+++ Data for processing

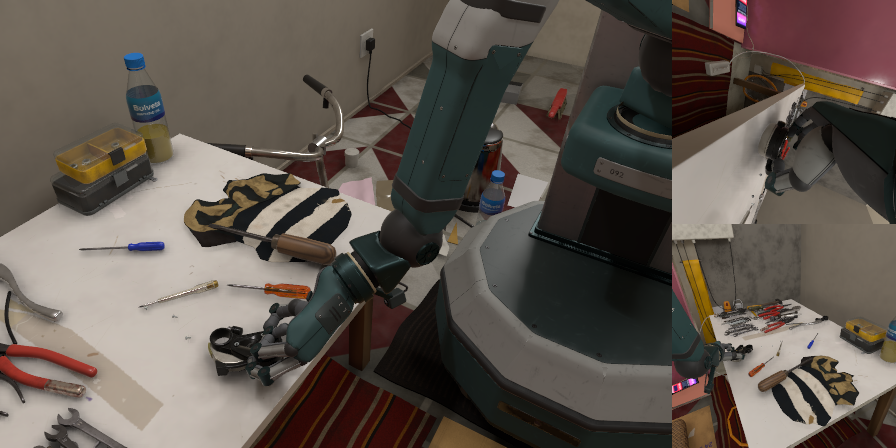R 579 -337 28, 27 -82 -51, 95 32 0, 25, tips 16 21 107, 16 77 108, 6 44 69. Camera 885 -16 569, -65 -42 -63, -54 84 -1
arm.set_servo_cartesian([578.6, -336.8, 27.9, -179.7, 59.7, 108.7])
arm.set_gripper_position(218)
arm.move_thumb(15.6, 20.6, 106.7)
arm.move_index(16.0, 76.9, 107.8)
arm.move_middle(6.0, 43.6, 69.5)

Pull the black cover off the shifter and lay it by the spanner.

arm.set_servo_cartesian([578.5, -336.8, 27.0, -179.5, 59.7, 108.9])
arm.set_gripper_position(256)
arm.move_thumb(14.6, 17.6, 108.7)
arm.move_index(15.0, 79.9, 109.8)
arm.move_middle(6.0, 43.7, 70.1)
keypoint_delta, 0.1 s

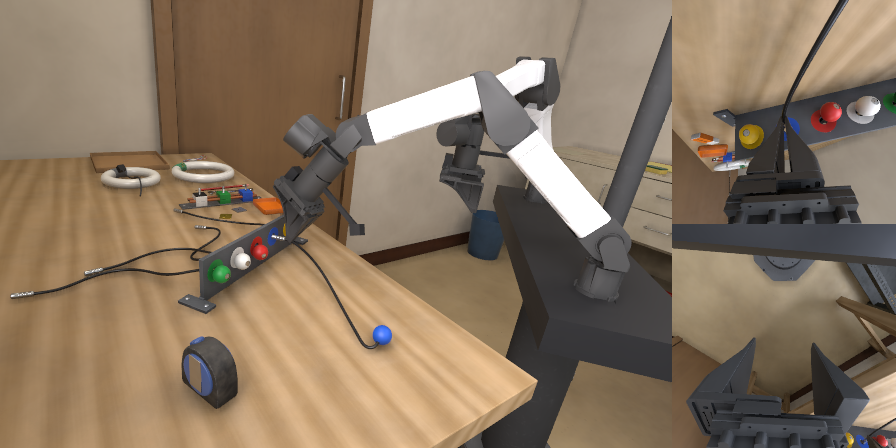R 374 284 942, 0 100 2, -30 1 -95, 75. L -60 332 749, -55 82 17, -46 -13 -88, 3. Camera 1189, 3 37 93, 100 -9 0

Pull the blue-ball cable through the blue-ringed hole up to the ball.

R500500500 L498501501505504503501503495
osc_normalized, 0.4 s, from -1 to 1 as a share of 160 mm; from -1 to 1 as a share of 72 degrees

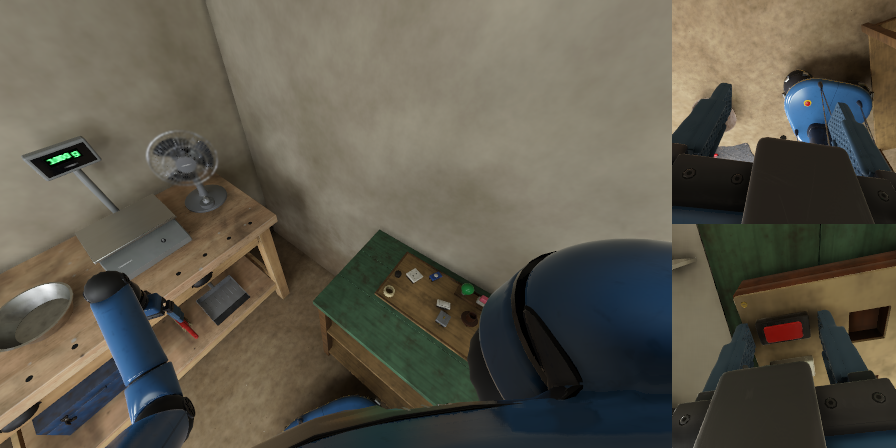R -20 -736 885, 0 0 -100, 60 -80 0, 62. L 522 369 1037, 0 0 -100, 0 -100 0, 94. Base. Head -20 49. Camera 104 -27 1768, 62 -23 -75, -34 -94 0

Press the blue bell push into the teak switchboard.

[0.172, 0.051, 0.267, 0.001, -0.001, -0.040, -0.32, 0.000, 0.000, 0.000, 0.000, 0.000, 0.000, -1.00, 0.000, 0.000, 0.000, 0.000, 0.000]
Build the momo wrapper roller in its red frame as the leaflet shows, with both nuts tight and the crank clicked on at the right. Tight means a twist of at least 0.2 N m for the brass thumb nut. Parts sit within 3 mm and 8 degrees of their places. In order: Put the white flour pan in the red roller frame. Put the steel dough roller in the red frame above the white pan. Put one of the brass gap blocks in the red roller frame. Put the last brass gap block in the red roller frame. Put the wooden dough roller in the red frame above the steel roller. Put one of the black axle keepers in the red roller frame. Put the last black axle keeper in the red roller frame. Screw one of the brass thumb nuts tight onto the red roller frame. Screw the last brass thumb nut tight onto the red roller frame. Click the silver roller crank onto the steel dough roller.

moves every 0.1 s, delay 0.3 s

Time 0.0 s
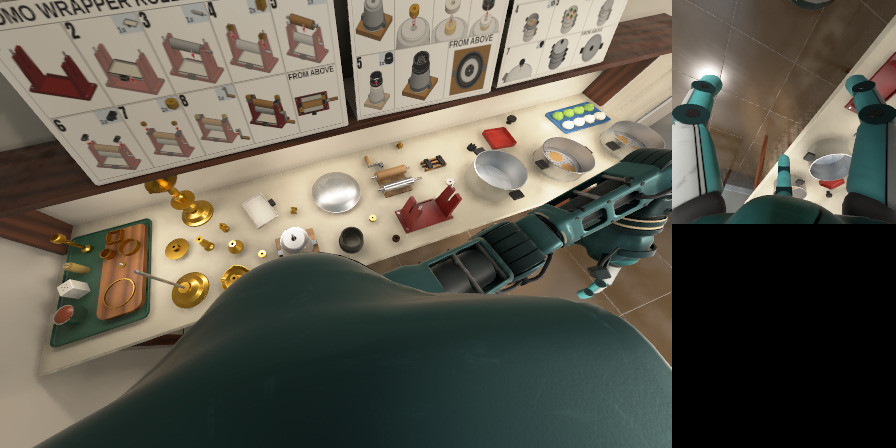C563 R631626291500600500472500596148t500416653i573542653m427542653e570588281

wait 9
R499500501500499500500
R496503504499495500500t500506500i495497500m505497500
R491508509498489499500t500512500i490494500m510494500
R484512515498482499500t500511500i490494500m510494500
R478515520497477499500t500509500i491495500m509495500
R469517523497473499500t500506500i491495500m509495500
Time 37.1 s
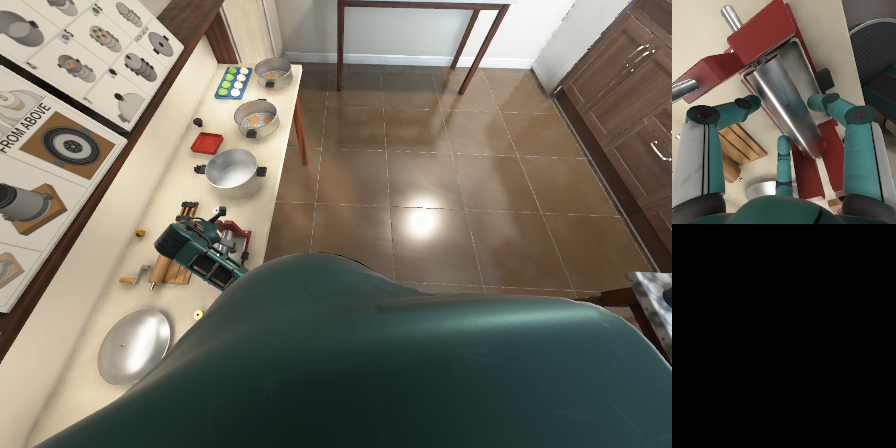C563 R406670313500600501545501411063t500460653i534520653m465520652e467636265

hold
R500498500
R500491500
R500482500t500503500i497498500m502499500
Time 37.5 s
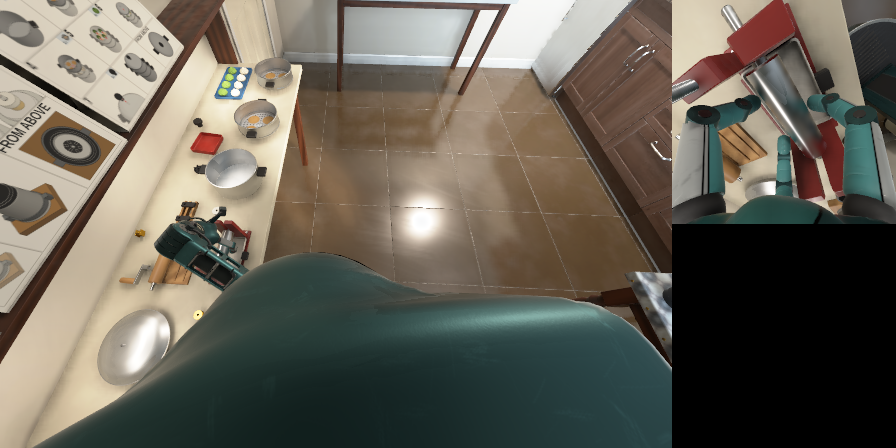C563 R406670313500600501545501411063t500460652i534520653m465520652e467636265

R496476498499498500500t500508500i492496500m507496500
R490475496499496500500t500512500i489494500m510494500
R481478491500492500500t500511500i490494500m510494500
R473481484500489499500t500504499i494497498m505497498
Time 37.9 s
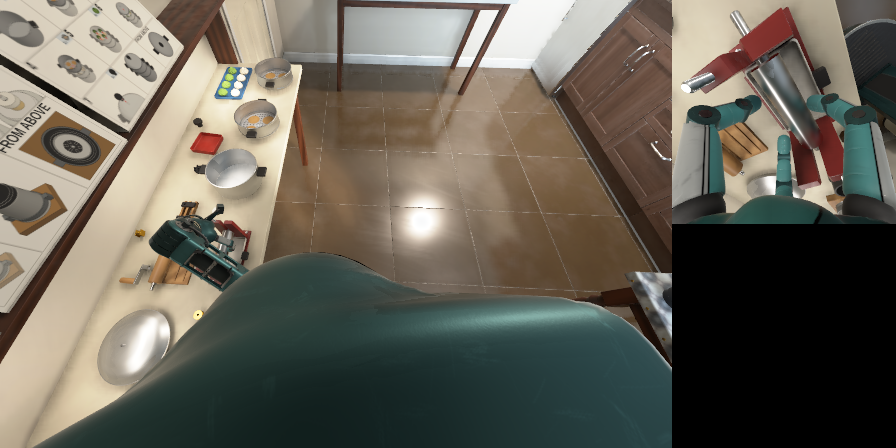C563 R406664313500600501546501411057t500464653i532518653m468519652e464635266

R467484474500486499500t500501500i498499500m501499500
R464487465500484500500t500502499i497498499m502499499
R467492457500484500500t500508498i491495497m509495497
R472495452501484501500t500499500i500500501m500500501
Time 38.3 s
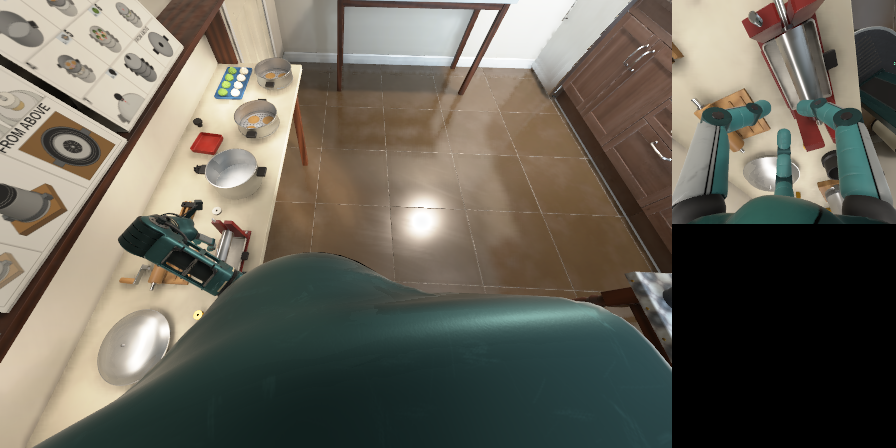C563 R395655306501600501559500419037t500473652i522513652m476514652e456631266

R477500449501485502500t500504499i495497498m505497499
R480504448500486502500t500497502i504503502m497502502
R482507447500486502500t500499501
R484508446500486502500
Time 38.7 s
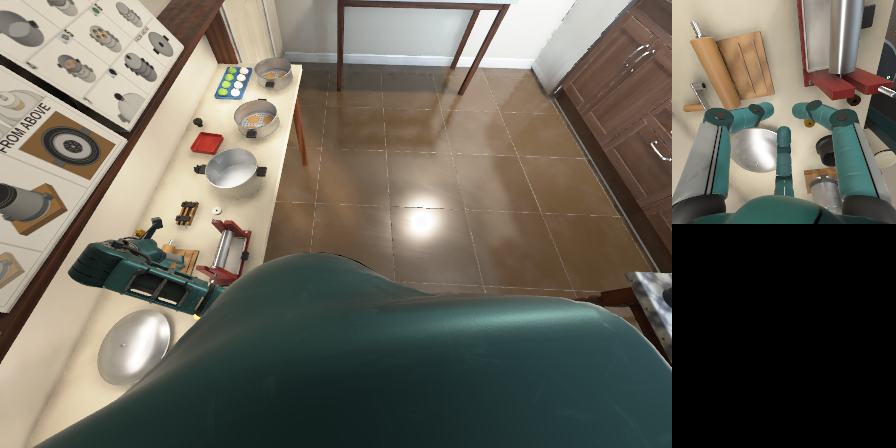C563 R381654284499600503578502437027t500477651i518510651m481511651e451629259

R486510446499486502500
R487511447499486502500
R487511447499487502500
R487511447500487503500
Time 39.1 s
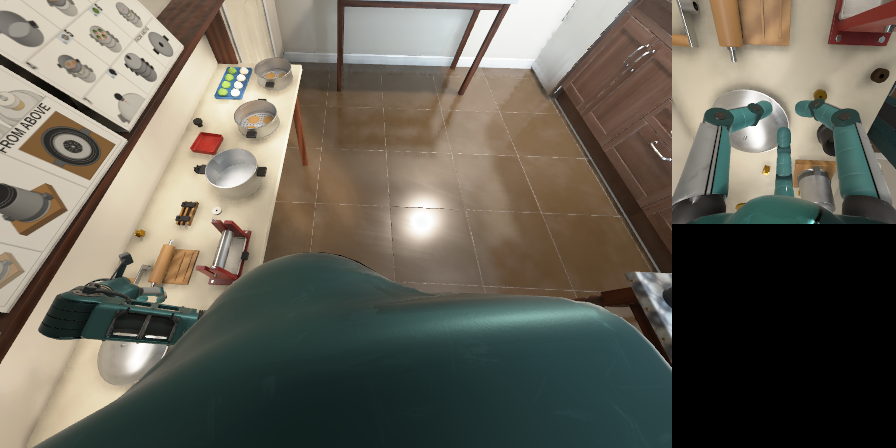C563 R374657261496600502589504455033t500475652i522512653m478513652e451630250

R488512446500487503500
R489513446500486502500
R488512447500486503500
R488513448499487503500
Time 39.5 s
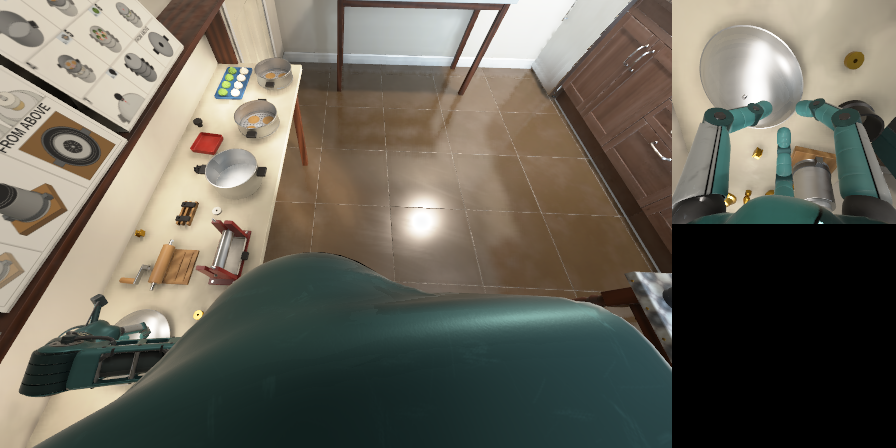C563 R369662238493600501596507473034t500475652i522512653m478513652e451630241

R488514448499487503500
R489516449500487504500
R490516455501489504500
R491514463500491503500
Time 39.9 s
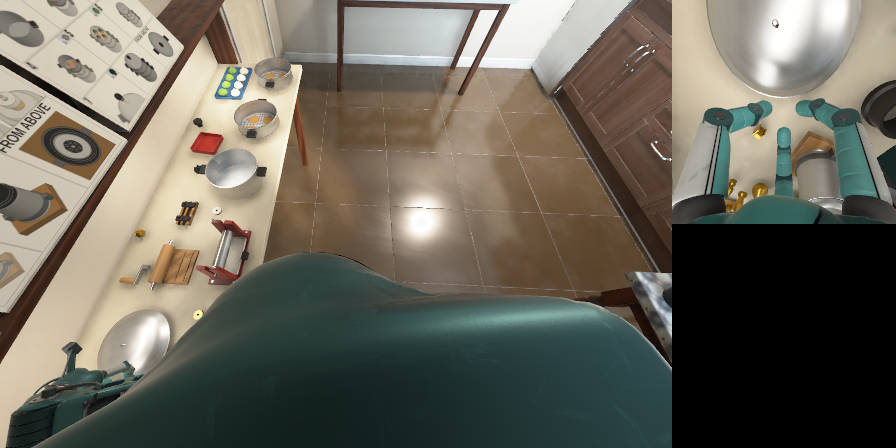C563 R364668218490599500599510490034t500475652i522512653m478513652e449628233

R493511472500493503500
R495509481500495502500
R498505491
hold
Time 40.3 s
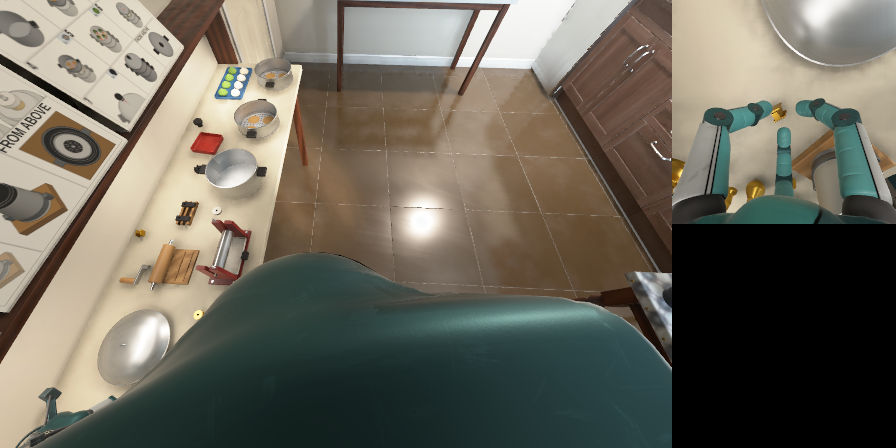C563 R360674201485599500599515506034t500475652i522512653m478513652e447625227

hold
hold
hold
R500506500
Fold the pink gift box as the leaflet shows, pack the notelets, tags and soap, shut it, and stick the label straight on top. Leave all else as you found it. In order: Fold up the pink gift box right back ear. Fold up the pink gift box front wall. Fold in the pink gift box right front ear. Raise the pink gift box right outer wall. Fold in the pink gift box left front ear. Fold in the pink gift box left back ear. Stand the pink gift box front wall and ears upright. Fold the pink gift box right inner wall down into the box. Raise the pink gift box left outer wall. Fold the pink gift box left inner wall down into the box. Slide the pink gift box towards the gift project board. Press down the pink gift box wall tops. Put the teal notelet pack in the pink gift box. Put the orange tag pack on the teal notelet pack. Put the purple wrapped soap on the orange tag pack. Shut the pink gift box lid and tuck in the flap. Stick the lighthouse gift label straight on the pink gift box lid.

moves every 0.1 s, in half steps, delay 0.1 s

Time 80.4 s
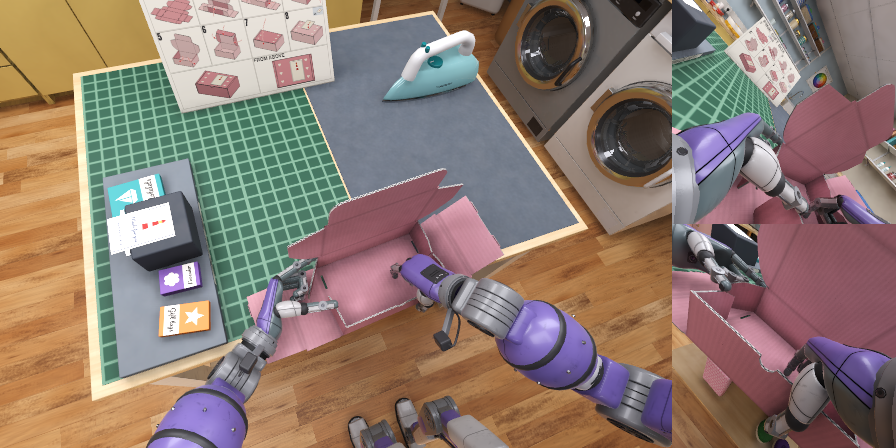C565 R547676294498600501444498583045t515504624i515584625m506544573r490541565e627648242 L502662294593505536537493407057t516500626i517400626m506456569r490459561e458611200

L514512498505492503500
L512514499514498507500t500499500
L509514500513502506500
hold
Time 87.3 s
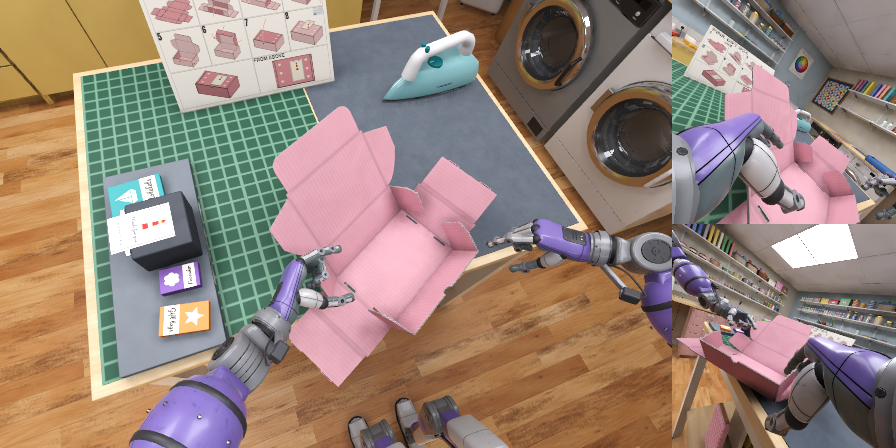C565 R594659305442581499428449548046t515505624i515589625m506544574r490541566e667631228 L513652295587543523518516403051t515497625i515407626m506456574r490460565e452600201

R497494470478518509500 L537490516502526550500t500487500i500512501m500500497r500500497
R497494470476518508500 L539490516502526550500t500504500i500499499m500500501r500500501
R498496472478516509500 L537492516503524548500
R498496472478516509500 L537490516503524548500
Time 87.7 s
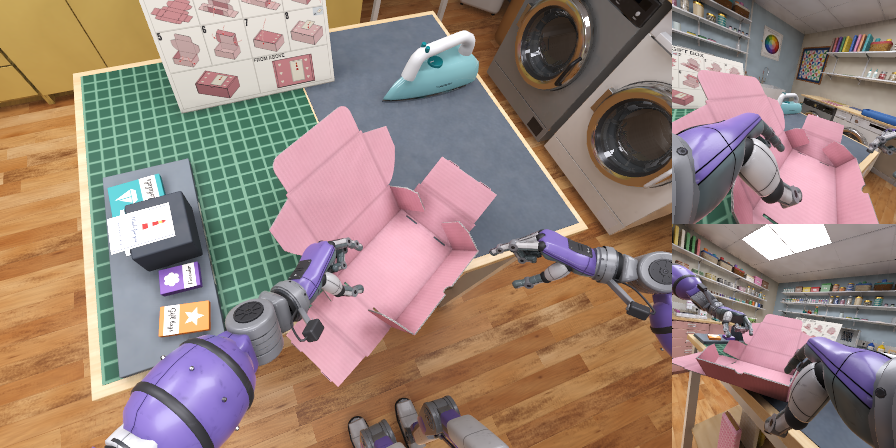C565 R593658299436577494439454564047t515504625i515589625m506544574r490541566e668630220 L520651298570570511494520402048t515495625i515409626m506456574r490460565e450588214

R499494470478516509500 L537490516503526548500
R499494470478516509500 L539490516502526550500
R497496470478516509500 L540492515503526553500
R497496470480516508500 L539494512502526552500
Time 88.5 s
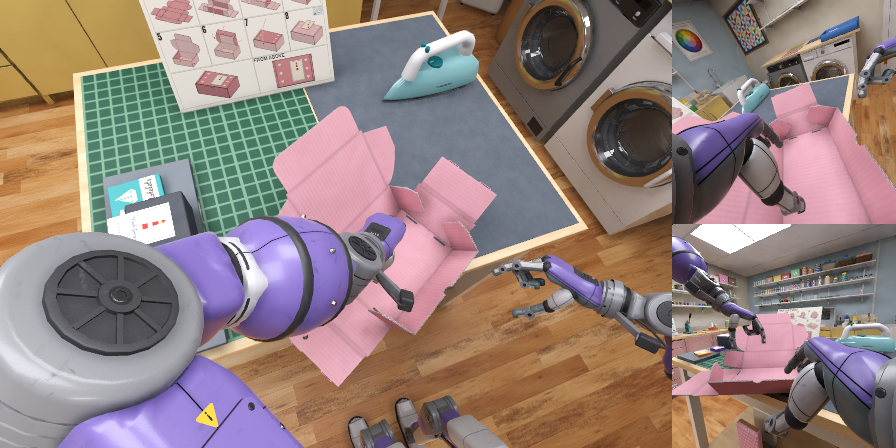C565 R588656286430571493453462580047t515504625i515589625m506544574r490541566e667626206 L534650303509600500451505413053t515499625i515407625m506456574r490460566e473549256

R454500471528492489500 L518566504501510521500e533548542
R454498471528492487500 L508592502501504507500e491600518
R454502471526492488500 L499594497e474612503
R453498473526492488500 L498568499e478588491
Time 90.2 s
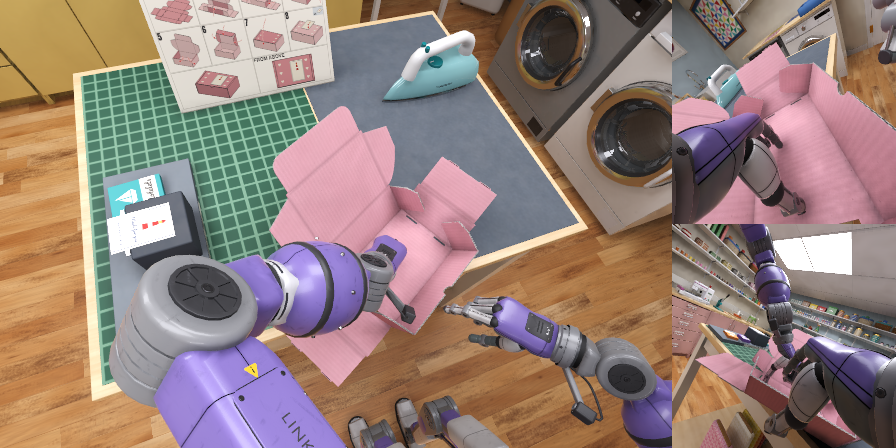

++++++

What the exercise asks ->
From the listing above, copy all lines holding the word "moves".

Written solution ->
moves every 0.1 s, delay 0.3 s
moves every 0.1 s, in half steps, delay 0.1 s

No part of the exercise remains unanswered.